Although hepatocellular dysfunction occurs early after the onset of sepsis, the mechanism responsible for this remains unknown. We tested the hypothesis that the reduction in Kupffer cell (KC) numbers prior to the onset of sepsis prevents the occurrence of hepatocellular dysfunction and reduces levels of the proinflammatory cytokines IL-1beta and IL-6 during the early stage of polymicrobial sepsis.

The number of KC in male adult rats was reduced in vivo by intravenous injection of gadolinium chloride 48 h before the induction of sepsis. KC-reduced and KC-normal rats were then subjected to cecal ligation and puncture (CLP, i.e., a model of polymicrobial sepsis) or sham operation followed by administration of normal saline solution. At 5 h after CLP (the early stage of sepsis), hepatocellular function [i.e., the maximal velocity of clearance (Vmax) and efficiency of active transport (Km) of indocyanine green] was measured using a fiber-optic catheter and in vivo hemoreflectometer.
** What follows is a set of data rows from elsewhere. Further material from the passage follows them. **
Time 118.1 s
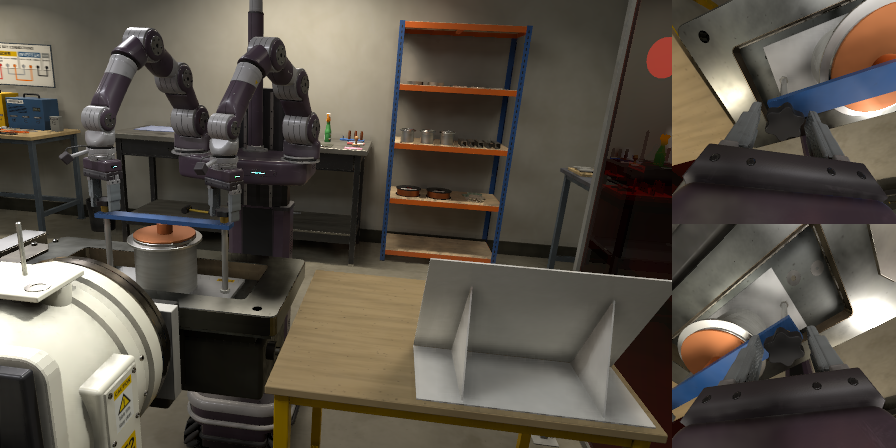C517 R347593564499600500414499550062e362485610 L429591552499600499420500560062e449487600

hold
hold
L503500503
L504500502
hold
Whole blood was drawn to measure plasma levels of IL-1beta and IL-6 using enzyme-linked immunosorbent assays.

Hepatocellular function was depressed and the circulating levels of IL-1beta and IL-6 were increased significantly at 5 h after CLP. KC reduction by prior administration of gadolinium chloride, however, prevented the occurrence of hepatocellular dysfunction and the upregulation of IL-1beta and IL-6.

The KC-derived proinflammatory cytokines IL-1beta and IL-6 appear to be directly or indirectly responsible for producing hepatocellular dysfunction during early sepsis. Thus, pharmacologic agents that downregulate the production of one or both of these proinflammatory cytokines in the liver may be useful for maintaining hepatocellular function during the early stage of sepsis.